Sequoia Capital is firing its Washington, D.C.-based policy team and closing its office in the U.S. capital [1, 2].
The move signals a shift in how one of the world's most influential venture capital firms engages with federal government operations. As the tech industry faces heightened visibility and scrutiny under the Trump administration, the decision to remove a dedicated physical presence in D.C. suggests a change in the firm's strategic approach to political engagement [1].
Sequoia Capital, based in Silicon Valley, announced the cuts on March 18, 2025 [1, 2]. The firm had established the D.C. team to navigate the complex intersection of emerging technology, regulation, and government policy. By shuttering the office, Sequoia is reducing its direct operational footprint in the center of U.S. political power [1, 2].
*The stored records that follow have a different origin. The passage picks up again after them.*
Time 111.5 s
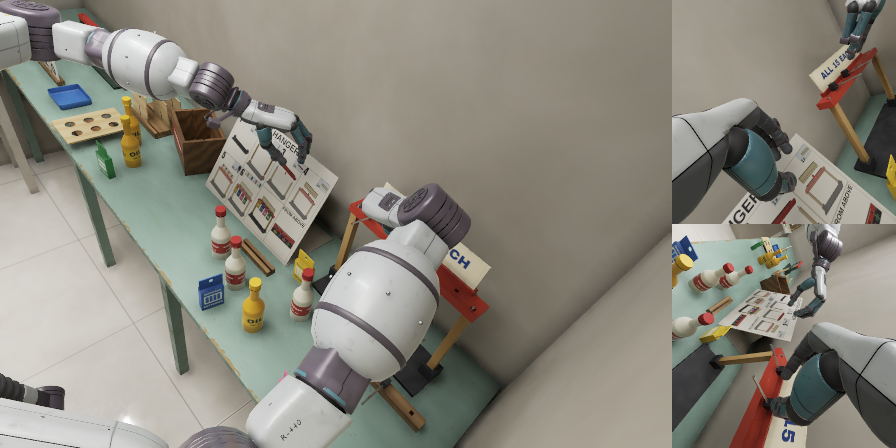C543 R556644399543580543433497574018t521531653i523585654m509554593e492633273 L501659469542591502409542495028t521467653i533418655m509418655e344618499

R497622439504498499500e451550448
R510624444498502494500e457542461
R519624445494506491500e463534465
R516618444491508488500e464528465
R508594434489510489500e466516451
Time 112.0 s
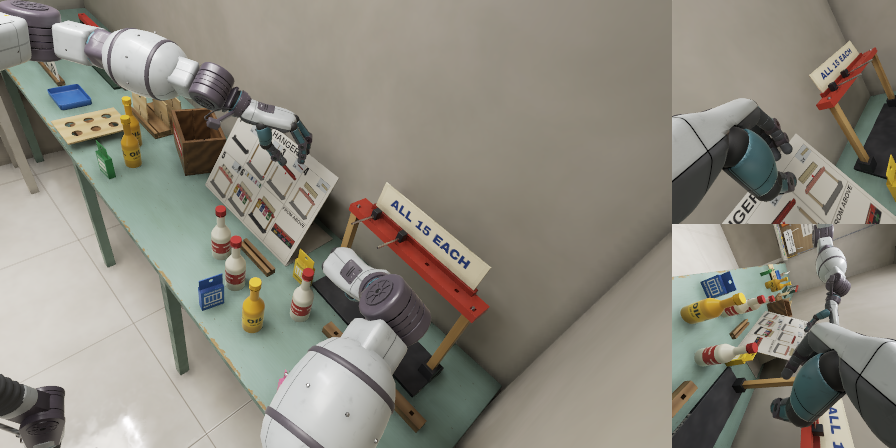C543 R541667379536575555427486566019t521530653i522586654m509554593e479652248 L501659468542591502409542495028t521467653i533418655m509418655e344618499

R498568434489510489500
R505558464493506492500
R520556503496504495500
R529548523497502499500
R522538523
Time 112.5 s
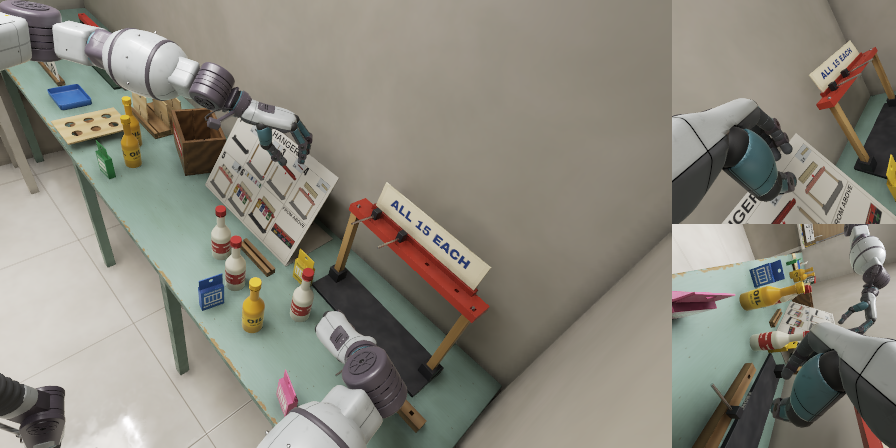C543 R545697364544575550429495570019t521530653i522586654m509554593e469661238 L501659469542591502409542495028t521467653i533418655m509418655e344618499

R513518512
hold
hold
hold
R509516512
Industry analysts said the timing coincides with a period of significant transition for the tech sector. The Trump administration has increased its focus on the industry, creating a landscape where traditional lobbying and policy teams must adapt to new political dynamics [1]. While many firms are expanding their presence in the capital to influence policy, Sequoia is moving in the opposite direction.
The firm did not provide a detailed public explanation for the layoffs beyond the timing of the political climate [1]. The closure affects the entire policy team stationed in the city [2].
“Sequoia Capital is firing its Washington, D.C.-based policy team.”
This decision reflects a potential pivot in venture capital strategy, moving away from formal, localized policy offices in favor of different engagement models. As the Trump administration reshapes tech regulation, Sequoia's exit from D.C. may indicate a belief that direct lobbying is less effective than strategic alignment or that the costs of maintaining a dedicated policy hub no longer outweigh the benefits.